I was not the only one to fall into the apparent trap. Ian Chester Jones (1916-96) the leading but ultimately under-rewarded driver of comparative endocrinology in the UK, first in Liverpool and then in Sheffield, in his 1975 Dale Lecture to the Society for Endocrinology (published in 1976) wrote, after quoting the dictum:

     Geschwind (1967) found some value in the dictum which he quoted without reference. Perhaps rightly so, as it is in a sense, part of the folklore of endocrinology. In a discussion at the 3rd International Symposium of Comparative Endocrinology in 1961 at Oiso, Japan, I declared the aphorism and with some degree of national pride. However, I ran into trouble as Carol [sic] Williams said Medawar must have picked it up at Harvard as it tripped lightly off Fred Hisaw’s tongue many a long year before. Whereupon it turned out that Emil Witschi conceived it in Switzerland and brought it to his classes in Iowa City.

F.L. Hisaw
From the Endocrine Society
Neither I nor Chester Jones should have failed to notice a reference in this context to Hisaw in Aubrey Gorbman and Howard Bern’s A Textbook of Comparative Endocrinology published in 1961 (Wiley, New York):

     The generalization that “it is not hormones which have evolved but the uses to which they are put—ascribed to Medawar and to Hisaw—is fundamental to much of the discussion of hormonal mechanisms in the literature.”

Ironically, that then new book was the one recommended by Chester Jones to accompany the lecture course in comparative endocrinology for first year zoology students at Sheffield in 1962. It cost 94 shillings, the equivalent of £90 today, and made a severe dent in my finances.
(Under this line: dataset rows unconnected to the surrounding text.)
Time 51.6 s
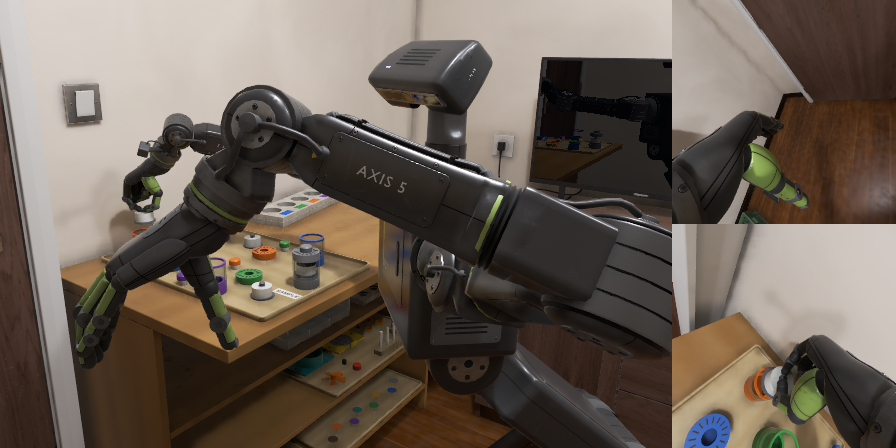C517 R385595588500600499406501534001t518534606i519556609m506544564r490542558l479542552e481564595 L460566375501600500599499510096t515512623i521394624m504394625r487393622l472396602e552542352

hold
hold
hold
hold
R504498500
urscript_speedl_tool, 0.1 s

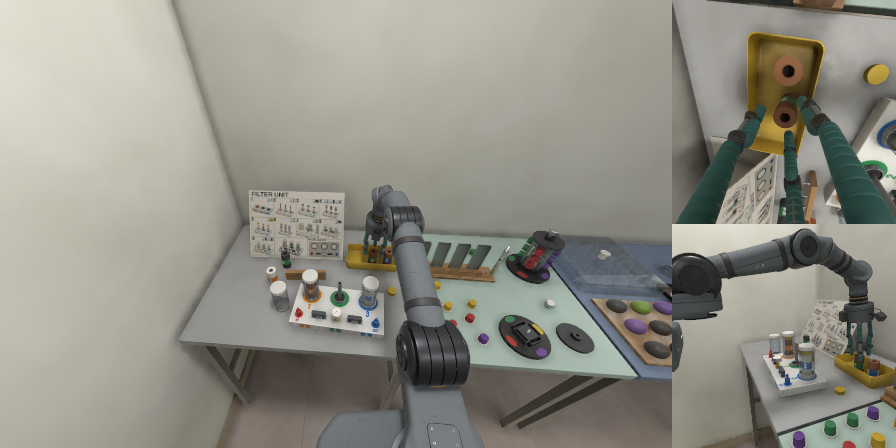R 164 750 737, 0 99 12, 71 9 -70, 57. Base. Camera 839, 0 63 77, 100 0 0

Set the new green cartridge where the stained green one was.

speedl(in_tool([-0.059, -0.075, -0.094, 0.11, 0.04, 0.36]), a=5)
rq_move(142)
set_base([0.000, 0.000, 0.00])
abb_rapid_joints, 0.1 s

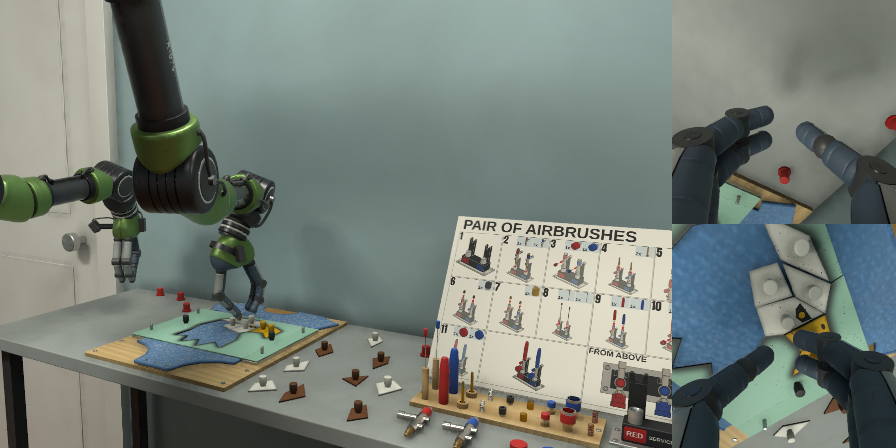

Medawar’s dictum appeared in his chapter, ‘Some immunological and endocrinological problems raised by the evolution of viviparity on vertebrates’ published in Symposia of the Society for Experimental Biology (volume 7, 1953). It was an account of a symposium, Evolution, held with the Genetical Society at Oxford in July 1952.

Reading the 1953 paper in full, it is evident that Medawar built his argument as he considered the role of the endocrine system in the evolution of viviparity and the immunological problem brought about by gestation. Thus, earlier in the chapter, in discussing prolactin, Medawar wrote:

     Not even the possession of’ prolactin’, then can be said to be distinctive of mammals; what is distinctive of mammals is the evolution of a new mode of tissue response to hormones of a category already in being. In discussing the comparative endocrinology of the adrenal gland it will be urged that this is a generally applicable rule.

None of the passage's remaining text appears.